Through the liberal use of illustrations from his own life as well as many real life counseling situations Tripp draws you in.  By doing so he produces a certain sobriety on the part of the reader as he reflects on his own marriage and how easily it could become derailed through misunderstandings, inattention, selfishness and temporal fleshly priorities. As I read it, I was forced on occasion to put it down, pray for God’s grace and repent of sinful attitudes and actions that like barnacles had accumulated in my own marriage of almost 33 years. 

Tripp rightly notes “In every marriage either giddy romance wanes and is replaced with a sturdier and more mature love, or the selfishness of sin reduces the marriage to a state of relational détente” (pg. 32).  Therefore we need to abandon as soon as possible the wedding day illusions of a fairy tale marriage and recognize that “a marriage of love, unity, and understanding is not rooted in romance; it is rooted in worship” (pg. 33). 

In developing this important truth about marriage and worship Tripp correctly notes “When the Bible says that we are worshippers, it means that every human being lives for something.  All of us are digging for treasure.  All of us are in pursuit of some kind of dream…[therefore]…no marriage will be unaffected when the people in the marriage are seeking to get from the creation what they were only ever meant to get from the Creator” (pg. 34) – this is powerful and life-changing truth.   

One final quote: “You will only respond in a way that is right, good, and helpful to your spouse’s sin, weakness, and struggle when you are celebrating the transforming grace of an ever-present, always faithful Redeemer” (pg. 39).  To which I say a hearty Amen!

This book is Biblical, practical, convicting, encouraging, and gospel saturated.  I cannot recommend it highly enough both to those who are just starting out and those who have decades of experience in what Peter calls “joint heirs of the grace of life.” 

Saturday, October 29, 2011

When People are Big and God is Small

According to Scripture the fear of the LORD is the foundation of wisdom (Prov. 1:7) and conversely having no fear of God before our eyes is a manifestation of unbelief (Rom. 3:18).

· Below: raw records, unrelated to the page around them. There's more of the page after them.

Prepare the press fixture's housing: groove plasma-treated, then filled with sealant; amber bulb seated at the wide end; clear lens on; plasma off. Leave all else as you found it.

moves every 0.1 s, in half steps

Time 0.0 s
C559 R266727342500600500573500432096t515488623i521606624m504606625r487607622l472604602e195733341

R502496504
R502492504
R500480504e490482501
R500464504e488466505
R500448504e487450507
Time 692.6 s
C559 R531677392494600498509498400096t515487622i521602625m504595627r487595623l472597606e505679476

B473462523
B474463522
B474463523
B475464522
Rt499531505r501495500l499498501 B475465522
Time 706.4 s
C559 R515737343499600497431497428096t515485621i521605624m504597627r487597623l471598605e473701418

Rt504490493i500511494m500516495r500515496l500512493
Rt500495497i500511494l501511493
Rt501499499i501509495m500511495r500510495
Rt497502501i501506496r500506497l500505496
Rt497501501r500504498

When the fear of God is lacking, the fear of man quickly takes its place.

Recently I finished reading a book entitled “When People are Big and God is Small” (ISBN 0-87552-600-4) by Dr. Edward Welch. Dr. Welch is the director of counseling and academic dean at Christian Counseling and Educational Foundation (CCEF), as well as professor of practical theology at Westminster Seminary in Philadelphia. The book is 239 pages divided into 13 chapters, with all but the last one containing helpful questions designed to stimulate further thought and application of the concepts covered in each chapter.

The book is so helpful because in it Dr. Welch examines in practical terms the symptoms and cures for the fear of man. He notes that the symptoms of this often debilitating sin can masquerade by many different names such as “peer pressure,” “over-commitment,” “self-esteem,” the “need to feel loved or wanted,” or “anxiety and panic attacks” to name a few.

Dr. Welch also identifies three basic reasons why we fear people (pg. 23):

1) We fear people because they can expose and humiliate us.

2) We fear people because they can reject, ridicule, or despise us.

3) We fear people because they can attack, oppress, or threaten us.

All these fears share the same basic root cause of idolatry, self-worship, and an underestimation of our sovereign and loving God.

What is the solution to these fears? Simply put, it is to learn to properly fear the LORD because it is the fear of the LORD that drives away all other fears (Prov. 19:23). We grow in our fear of the LORD as we grow in our knowledge of Him through His word, and we begin to emulate His holy character by loving and serving others – particularly our brothers and sisters in Christ (chapter 12).

As one who has from time to time struggled with the fear of man I recommend this book as biblical, readable, and insightful. I have profited from it and I believe that you will too.